Figuring out genders from names

We're going to use 3 different methods, all of which use a similar philosophy. Essentially, each of these services have build databases from datasets where genders are known or can be identified. For example, national census data and social media profiles.

  • GenderDetector can be run locally, but only provides "male", "female" or "unknown", and has a limitted number of names in the database.
  • genderize.io and Gender API are web services that allow us to query names and return genders
    • Each of these services provides a "probability" that the gender is correct (so if "Jamie" shows up 80 times in their data as a female name, and 20 times as a male name, they'll say it's "female" with a probability of 0.8)
    • They also tell us how certain we can be of that gender by telling us how many times that name shows up (in the above example, the count would be 100. This is useful because some names might only have 1 or 2 entries, in which case a 100% probability of being male would be less reliable than a name that has 1000 entries.

The web APIs have superior data, but the problem is that they are services that require you to pay if you make more than a certain number of queries in a short period of time. The owners of both services have generously provided me with enough queries to do this research for free.

Getting names to query

First, we'll take the names from our pubmed queries and collapse them into sets. We don't really need to query the name "John" a thousand times - once will do. I'm going to loop through the csv we wrote out in the last section and pull the fourth column, which contains our author name.


In [ ]:
import os
os.chdir("../data/pubdata")

In [ ]:
names = []
with open("comp.csv") as infile:
    for line in infile:
        names.append(line.split(",")[5])

Then we'll convert the list to a set, which is an unordered array of unique values (so it removes duplicates)


In [ ]:
print(len(names))

names = set(names)
print(len(names))

Here's a function that does the same thing.


In [ ]:
def get_unique_names(csv_file):
    names = []
    with open(csv_file) as infile:
        for line in infile:
            names.append(line.split(",")[5])
            
    return set(names)

The set.union() function will merge 2 sets into a single set, so we'll do this with our other datasets.


In [ ]:
names = names.union(get_unique_names("bio.csv"))

print(len(all_names))

Getting genders from names

GenderDetector

First up - GenderDetector. The usage is pretty straighforward:


In [ ]:
from gender_detector import GenderDetector
detector = GenderDetector('us')
print(detector.guess("kevin"))
print(detector.guess("melanie"))
print(detector.guess("ajasja"))

In [ ]:
gender_dict = {}
counter = 0


for name in names:
    try:
        gender = detector.guess(name)
        gender_dict[name] = gender
    except:
        print(name)

In [ ]:
print(len(gender_dict))

In [ ]:
print(sum([1 for x in gender_dict if gender_dict[x] == 'unknown']))
print(sum([1 for x in gender_dict if gender_dict[x] != 'unknown']))

Output datasets


In [ ]:
import json

with open("GenderDetector_genders.json", "w+") as outfile:
    outfile.write(json.dumps(gender_dict, indent=4))

Genderize.io

This one is a bit more complicated, since we have to make a call to the web api, and then parse the json that's returned. Happily, someone already wrote a python package to do most of the work. We can query 10 names at a time rather than each one individually, and we'll get back a list of dictionaries, one for each query:

[{u'count': 1037, u'gender': u'male', u'name': u'James', u'probability': 0.99},
 {u'count': 234, u'gender': u'female', u'name': u'Eva', u'probability': 1.0},
 {u'gender': None, u'name': u'Thunderhorse'}]

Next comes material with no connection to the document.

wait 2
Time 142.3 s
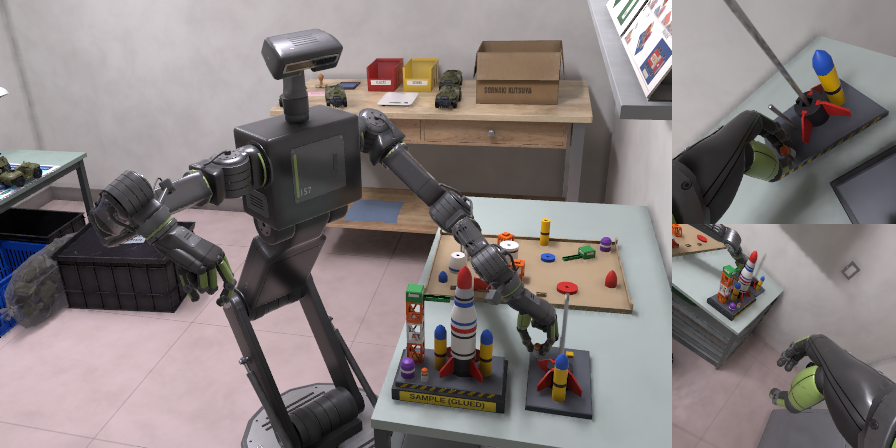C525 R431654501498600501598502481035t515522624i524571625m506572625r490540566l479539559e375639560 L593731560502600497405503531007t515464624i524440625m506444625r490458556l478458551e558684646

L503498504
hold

I will turn that into a dictionary of dictionaries, where the name is the key, and the other elements are stored under them. Eg:

{
u'James':{
    u'count': 1037,
    u'gender': u'male',
    u'probability': 0.99
    },
u'Eva':{
    u'count': 234, 
    u'gender': u'female',
    u'probability': 1.0
    },
u'Thunderhorse':{
    u'count: 0,
    u'gender': None,
    u'probability': None
    }
}

Note:

I've got an API key stored in a separate file called api_keys.py (that I'm not putting on git because you can't have my queries!) that looks like this:

genderize_key = "s0m3numb3rsandl3tt3rs"
genderAPI_key = "0th3rnumb3rsandl3tt3rs"

You can get a key from both services for free, but you'll be limited in the number of queries you can make. Just make a similar file, or add them in below in place of the proper variables.


In [ ]:
from api_keys import genderize_key
from genderize import Genderize

all_names = list(all_names)

genderize = Genderize(
        user_agent='Kevin_Bonham',
        api_key=genderize_key)

genderize_dict = {}

for i in range(0, len(all_names), 10):
    
    query = all_names[i:i+10]
    genders = genderize.get(query)

    for gender in genders:
        n = gender["name"]
        g = gender["gender"]
        if g != None:
            p = gender["probability"]
            c = gender["count"]
        else:
            p = None
            c = 0

        genderize_dict[n] = {"gender":g, "probability":p, "count": c}
    
with open("genderize_genders.json", "w+") as outfile:
    outfile.write(json.dumps(genderize_dict, indent=4))

In [ ]:
print(len(genderize_dict))
print(sum([1 for x in genderize_dict if genderize_dict[x]["gender"] == 'unknown']))
print(sum([1 for x in genderize_dict if genderize_dict[x]["gender"] != 'unknown']))

Gender-API

This is a similar service, but I didn't find a python package for it. Thankfully, it's pretty easy too. The following code is for python2, but you can find the python3 code on the website. The vaule that gets returned comes in the form of a dictionary as well:

{u'accuracy': 99,
 u'duration': u'26ms',
 u'gender': u'male',
 u'name': u'markus',
 u'samples': 26354}

Which I'll convert to the same keys and value types used from genderize above (eg. "probability" instead of "accuracy", "count" instead of "samples", and 0.99 instead of 99),


In [ ]:
from api_keys import genderAPI_key
import urllib2


genderAPI_dict = {}
counter = 0

for i in range(counter, len(all_names), 20):
    
    names = all_names[i:i+20]
    query = ";".join(names)
    
    data = json.load(urllib2.urlopen("https://gender-api.com/get?key={}&name={}".format(genderAPI_key, query)))
    for r in data['result']:
        n = r["name"]
        g = r["gender"]

        if g != u"unknown":
            p = float(r["accuracy"]) / 100
            c = r["samples"]
        else:
            p = None
            c = 0

        genderAPI_dict[n] = {"gender":g, "probability":p, "count": c}
    
    
with open("../data/pubs/genderAPI_genders.json", "w+") as outfile:
    outfile.write(json.dumps(genderAPI_dict, indent=4))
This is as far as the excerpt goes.